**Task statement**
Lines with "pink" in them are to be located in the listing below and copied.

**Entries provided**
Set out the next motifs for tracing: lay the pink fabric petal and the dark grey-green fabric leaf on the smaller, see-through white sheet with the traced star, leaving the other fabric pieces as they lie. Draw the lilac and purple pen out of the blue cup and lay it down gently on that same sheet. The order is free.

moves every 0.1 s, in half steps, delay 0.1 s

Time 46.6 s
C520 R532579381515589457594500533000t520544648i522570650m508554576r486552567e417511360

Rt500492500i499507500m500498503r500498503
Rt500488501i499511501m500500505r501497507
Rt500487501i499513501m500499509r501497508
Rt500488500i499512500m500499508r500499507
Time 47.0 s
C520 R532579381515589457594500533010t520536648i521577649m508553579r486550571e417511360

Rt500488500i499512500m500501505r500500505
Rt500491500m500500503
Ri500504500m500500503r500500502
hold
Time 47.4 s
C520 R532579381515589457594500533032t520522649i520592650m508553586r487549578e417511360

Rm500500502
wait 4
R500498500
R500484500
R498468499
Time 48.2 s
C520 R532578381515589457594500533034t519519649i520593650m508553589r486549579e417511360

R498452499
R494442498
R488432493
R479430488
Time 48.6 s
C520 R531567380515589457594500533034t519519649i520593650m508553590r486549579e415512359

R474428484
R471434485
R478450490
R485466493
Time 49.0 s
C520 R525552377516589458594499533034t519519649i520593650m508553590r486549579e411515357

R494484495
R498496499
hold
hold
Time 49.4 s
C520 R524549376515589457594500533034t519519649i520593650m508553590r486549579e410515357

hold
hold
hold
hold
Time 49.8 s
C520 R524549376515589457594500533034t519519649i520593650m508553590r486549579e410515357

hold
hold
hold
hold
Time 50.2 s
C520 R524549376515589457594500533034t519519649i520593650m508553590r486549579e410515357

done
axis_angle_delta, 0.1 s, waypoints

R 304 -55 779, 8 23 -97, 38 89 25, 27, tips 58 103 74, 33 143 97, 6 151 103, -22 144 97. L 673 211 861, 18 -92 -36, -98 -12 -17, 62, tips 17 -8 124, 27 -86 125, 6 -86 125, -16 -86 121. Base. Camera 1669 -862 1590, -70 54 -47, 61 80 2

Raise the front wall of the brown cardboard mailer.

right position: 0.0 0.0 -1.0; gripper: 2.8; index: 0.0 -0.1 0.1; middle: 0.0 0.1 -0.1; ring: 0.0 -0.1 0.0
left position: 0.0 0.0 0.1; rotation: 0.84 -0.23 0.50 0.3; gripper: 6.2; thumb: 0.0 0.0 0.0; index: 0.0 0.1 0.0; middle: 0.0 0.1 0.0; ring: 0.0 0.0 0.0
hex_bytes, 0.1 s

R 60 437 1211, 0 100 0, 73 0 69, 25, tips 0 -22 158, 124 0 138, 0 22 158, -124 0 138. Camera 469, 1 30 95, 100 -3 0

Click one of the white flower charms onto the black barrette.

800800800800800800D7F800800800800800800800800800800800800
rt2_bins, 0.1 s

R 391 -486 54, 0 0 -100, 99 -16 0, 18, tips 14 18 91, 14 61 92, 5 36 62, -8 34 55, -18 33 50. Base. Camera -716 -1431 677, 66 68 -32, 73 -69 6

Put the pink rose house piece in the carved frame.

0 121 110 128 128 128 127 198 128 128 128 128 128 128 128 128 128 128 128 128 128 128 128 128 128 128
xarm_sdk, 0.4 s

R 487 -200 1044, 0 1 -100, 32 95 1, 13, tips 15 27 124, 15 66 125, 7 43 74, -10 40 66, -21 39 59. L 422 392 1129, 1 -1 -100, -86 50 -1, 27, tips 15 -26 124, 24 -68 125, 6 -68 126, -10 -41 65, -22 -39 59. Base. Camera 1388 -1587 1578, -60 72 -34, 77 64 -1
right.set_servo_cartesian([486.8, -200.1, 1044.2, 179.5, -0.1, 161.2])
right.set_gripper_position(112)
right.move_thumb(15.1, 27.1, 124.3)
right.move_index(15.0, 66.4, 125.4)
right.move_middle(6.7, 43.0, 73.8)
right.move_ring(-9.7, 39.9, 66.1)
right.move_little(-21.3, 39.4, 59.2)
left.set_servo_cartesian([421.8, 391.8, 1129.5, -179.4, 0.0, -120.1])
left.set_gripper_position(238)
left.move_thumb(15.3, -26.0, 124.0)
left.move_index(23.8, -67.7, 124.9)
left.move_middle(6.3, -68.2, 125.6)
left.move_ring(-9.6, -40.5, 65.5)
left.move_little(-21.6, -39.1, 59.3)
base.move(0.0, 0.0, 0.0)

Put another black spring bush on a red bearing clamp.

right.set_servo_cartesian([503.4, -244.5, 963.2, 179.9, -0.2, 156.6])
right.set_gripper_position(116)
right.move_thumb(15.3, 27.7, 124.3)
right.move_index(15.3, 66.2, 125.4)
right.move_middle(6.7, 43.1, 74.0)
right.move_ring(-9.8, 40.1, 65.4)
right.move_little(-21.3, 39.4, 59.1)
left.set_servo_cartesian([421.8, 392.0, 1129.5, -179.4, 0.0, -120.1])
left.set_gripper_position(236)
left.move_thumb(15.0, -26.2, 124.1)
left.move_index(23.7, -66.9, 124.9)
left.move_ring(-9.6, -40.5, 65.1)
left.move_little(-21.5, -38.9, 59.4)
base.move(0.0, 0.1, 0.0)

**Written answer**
Set out the next motifs for tracing: lay the pink fabric petal and the dark grey-green fabric leaf on the smaller, see-through white sheet with the traced star, leaving the other fabric pieces as they lie. Draw the lilac and purple pen out of the blue cup and lay it down gently on that same sheet. The order is free.
Put the pink rose house piece in the carved frame.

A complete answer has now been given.